DAY 07 · SERVING CAPSTONE

Ship the local model like other people can use it.

The Week 2 capstone is a real serving shape: model server, concurrent requests, benchmark numbers, and a graph that explains what your DGX Spark can handle.

Core idea

The goal is not another chat demo. The goal is a service you can reason about: Qwen3 7B behind vLLM, load tests, aggregate throughput, latency under concurrency, and a clean explanation of the limits.

Why it matters

This is the moment the box becomes infrastructure. You stop saying “I can run a model” and start saying “I can serve users.”

The picture

The shape to keep in your head for Capstone — Serve a Real Model.

The acceptance test

By the end of the capstone, you want three artifacts: a running local endpoint, a small benchmark log, and a short interpretation of what the numbers mean.

The endpoint proves the model serves. The benchmark proves it survives concurrency. The interpretation proves you understand the system instead of just running commands.

What to deploy

Use Qwen3 7B because it is small enough to serve comfortably and real enough to expose serving behavior. The model choice is less important than the service envelope: prompt size, output length, concurrency, time-to-first-token, throughput, and failure mode.

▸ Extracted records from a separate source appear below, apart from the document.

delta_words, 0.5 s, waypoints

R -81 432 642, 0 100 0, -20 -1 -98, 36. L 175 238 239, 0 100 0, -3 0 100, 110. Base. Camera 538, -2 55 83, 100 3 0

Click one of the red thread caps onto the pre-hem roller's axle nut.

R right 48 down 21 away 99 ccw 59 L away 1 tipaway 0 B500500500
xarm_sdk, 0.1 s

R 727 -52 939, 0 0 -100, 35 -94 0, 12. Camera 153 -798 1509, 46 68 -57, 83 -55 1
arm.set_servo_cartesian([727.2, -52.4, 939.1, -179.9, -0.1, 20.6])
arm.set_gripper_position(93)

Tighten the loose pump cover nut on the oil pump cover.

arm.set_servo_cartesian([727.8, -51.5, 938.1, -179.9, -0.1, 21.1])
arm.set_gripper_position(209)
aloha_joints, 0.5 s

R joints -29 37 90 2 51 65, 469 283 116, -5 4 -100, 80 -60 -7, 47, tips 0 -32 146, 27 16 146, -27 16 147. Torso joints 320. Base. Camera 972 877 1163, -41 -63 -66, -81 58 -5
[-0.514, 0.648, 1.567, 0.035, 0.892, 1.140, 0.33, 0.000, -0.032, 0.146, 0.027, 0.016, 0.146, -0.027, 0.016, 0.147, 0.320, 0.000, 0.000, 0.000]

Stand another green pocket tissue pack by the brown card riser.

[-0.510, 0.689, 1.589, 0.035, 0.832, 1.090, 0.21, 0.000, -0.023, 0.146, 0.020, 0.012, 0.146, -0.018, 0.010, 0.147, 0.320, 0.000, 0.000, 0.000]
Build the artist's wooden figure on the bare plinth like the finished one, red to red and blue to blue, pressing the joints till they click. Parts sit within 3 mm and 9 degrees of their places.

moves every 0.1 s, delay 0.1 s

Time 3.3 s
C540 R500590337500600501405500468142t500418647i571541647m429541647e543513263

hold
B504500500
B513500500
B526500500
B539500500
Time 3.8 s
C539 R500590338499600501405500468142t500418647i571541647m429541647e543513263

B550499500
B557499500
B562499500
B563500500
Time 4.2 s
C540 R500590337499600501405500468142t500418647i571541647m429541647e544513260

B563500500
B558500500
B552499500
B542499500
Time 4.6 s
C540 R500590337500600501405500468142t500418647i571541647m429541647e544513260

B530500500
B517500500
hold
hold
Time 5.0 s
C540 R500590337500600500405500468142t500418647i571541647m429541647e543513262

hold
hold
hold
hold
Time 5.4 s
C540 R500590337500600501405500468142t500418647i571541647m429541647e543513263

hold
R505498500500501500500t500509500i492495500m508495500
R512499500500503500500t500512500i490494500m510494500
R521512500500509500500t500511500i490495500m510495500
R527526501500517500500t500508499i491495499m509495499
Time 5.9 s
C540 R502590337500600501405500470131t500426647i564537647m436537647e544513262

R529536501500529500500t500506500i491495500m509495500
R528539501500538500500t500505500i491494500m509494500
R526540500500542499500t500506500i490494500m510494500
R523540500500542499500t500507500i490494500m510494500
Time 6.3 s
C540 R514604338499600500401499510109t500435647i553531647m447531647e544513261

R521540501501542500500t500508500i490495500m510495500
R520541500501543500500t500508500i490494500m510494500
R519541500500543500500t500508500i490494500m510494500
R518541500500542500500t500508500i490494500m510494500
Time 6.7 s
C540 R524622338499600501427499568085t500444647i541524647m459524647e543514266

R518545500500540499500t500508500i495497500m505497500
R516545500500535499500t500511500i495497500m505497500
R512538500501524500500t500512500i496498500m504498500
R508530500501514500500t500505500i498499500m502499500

You can swap the model later. The serving discipline stays.

What “done” feels like

You should be able to say: at this concurrency and output length, my DGX Spark feels safe; above this point, latency climbs or memory pressure appears. That sentence is more valuable than a single hero screenshot.

The capstone story

You are building the smallest honest version of production serving: a model behind an API, multiple users hitting it at once, measurements that separate server capacity from user experience, and a written service envelope.

The point is not to pretend your desk is a hyperscaler. The point is to understand the same shape at human scale. Queue, scheduler, memory, GPU, metrics, tradeoffs. That is the whole game in miniature.

Run it in passes

Pass 1: one request, just to prove the endpoint and model are alive.
Pass 2: five concurrent requests, to see batching start to matter.
Pass 3: twenty concurrent requests, to expose queueing and tail latency.
Pass 4: one long-context case, to see KV-cache pressure show up.

What to publish to yourself

Finish with a small table and one paragraph: concurrency, aggregate tokens/sec, p50 TTFT, p95 total latency, error count, and what broke first. That artifact is the real deliverable because it turns a pile of commands into operational judgment.

Vocabulary to keep

Endpoint

A local API that accepts chat/completion requests.

Load test

Concurrent traffic that resembles users.

Metrics

TTFT, total latency, tokens/sec, errors.

Envelope

The safe operating range for your hardware.

Hands-on direction

A good capstone result is not “the model answered.” It is “the model served 20 concurrent users with acceptable latency, and here is where it started to bend.”

Capstone checklist

[ ] Start model server
[ ] Send one request
[ ] Send 5 concurrent requests
[ ] Send 20 concurrent requests
[ ] Record TTFT, total latency, output tokens
[ ] Write the service envelope in plain English

A model on your desk is a toy until you can describe its service envelope.